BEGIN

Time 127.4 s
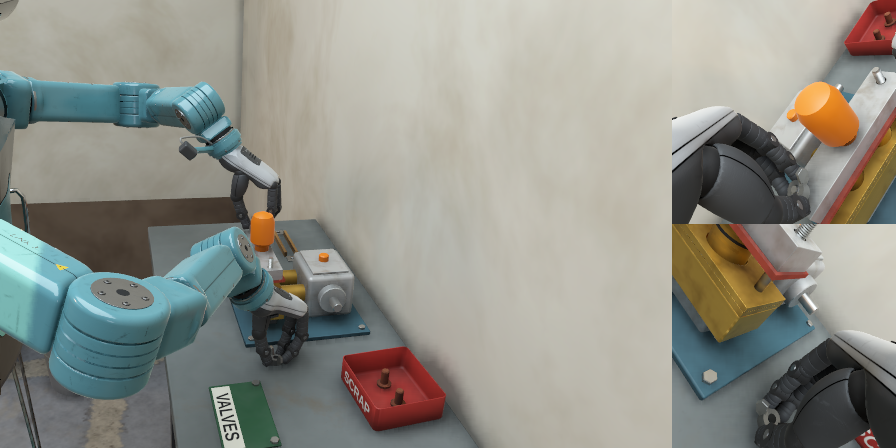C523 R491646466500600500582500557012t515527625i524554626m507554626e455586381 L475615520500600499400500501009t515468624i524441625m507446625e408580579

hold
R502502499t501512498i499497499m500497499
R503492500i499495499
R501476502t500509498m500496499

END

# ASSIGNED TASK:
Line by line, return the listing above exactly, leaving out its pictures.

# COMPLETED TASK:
Time 127.4 s
C523 R491646466500600500582500557012t515527625i524554626m507554626e455586381 L475615520500600499400500501009t515468624i524441625m507446625e408580579

hold
R502502499t501512498i499497499m500497499
R503492500i499495499
R501476502t500509498m500496499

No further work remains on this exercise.